- Theatrical release poster
- Directed by: Brett Sullivan
- Written by: Anaïs Mitchell
- Based on: Orpheus and Eurydice and Hades and Persephone
- Produced by: Mara Isaacs; Dale Franzen; Hunter Arnold; Tom Kirdahy;
- Starring: Reeve Carney; André De Shields; Amber Gray; Eva Noblezada; Patrick Page;
- Distributed by: Crosswalk and LD Entertainment (United States and United Kingdom); Universal Pictures (United Kingdom; through Trafalgar Releasing);
- Release dates: 8 June 2026 (Tribeca); 24 July 2026 (United States); October 2026 (United Kingdom);
- Running time: 142 minutes
- Countries: United Kingdom; United States;
- Language: English
- Box office: $20.7 million

= Hadestown: The Musical =

Hadestown: The Musical is a 2026 musical film presenting a live stage recording of the musical of the same name. The film was directed by Brett Sullivan and features five principal cast members of the original Broadway production. Recorded at the Lyric Theatre, London, the remainder of the cast are performers in the West End production. Bleecker Street division Crosswalk launched a limited release for North American cinemas beginning July 24, 2026.

== Cast ==
- Reeve Carney as Orpheus
- André De Shields as Hermes
- Amber Gray as Persephone
- Eva Noblezada as Eurydice
- Patrick Page as Hades
- Bella Brown as Clotho, one of the Fates
- Madeline Charlemagne as Lachesis, one of the Fates
- Allie Daniel as Atropos, one of the Fates
- Lauren Azania as a worker
- Tiago Dhondt Bamberger as a worker
- Ryesha Higgs as a worker
- Waylon Jacobs as a worker
- Christopher Short as a worker

==Production==
Footage was captured during three live performances on February 28 and March 1, 2025. However, only two of these performances featured Patrick Page (Hades) as he had torn his Achilles tendon in the months prior to shooting. Given that the actors can be filmed from the stage itself, the proshot allows for details that cannot be seen as a member of the audience, such as a shot from the stage lift as people enter and exit Hadestown.

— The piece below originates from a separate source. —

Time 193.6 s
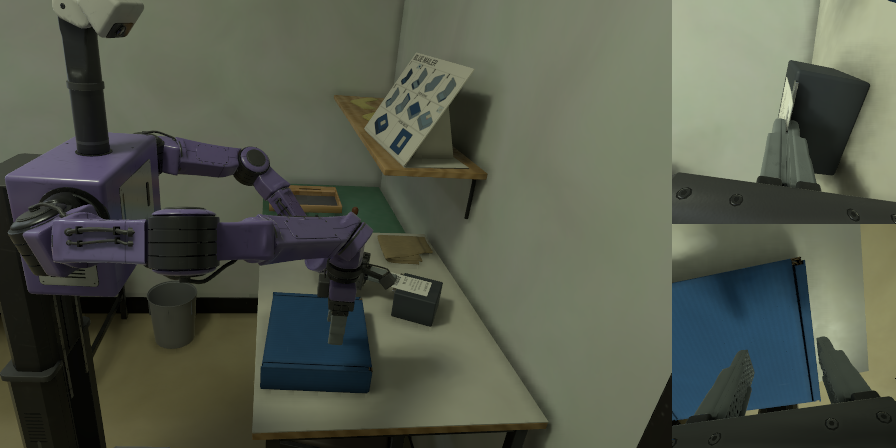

In the behind-the-scenes footage shown before the opening number, Page is shown putting on a medical boot that's been modified to match his character's dark and imposing aesthetic. Comparisons between the dog head cane and Cerberus have been made by fans and critics alike. Due to Page's injury, the dance performed between he and Amber Gray (Persephone) was modified.

== Release ==
Following its premiere at the Tribeca Film Festival on June 8, 2026, Bleecker Street's label Crosswalk and LD Entertainment acquired distribution rights in all English-speaking territories to the film, and released it in the United States on July 24, 2026; it was initially set for a five-day limited run before being extended due to popular demand. In August 2026, Bleecker Street sold distribution rights in the U.K., Ireland, Australia, New Zealand and South Africa to Universal Pictures; the latter plans to theatrically release the film in October through Trafalgar Releasing.

== Reception ==
On Rotten Tomatoes, 97% of 37 critic reviews are positive; the average rating is 9 out of 10. The website’s consensus reads: "Swathing classic themes in the sweltering rhythms of jazz while capturing all the action with crisp clarity, Hadestown: The Musical recreates the Broadway experience with transporting aplomb." According to Metacritic, the film received "universal acclaim" based on a weighted average score of 82 out of 100 from eight critic scores.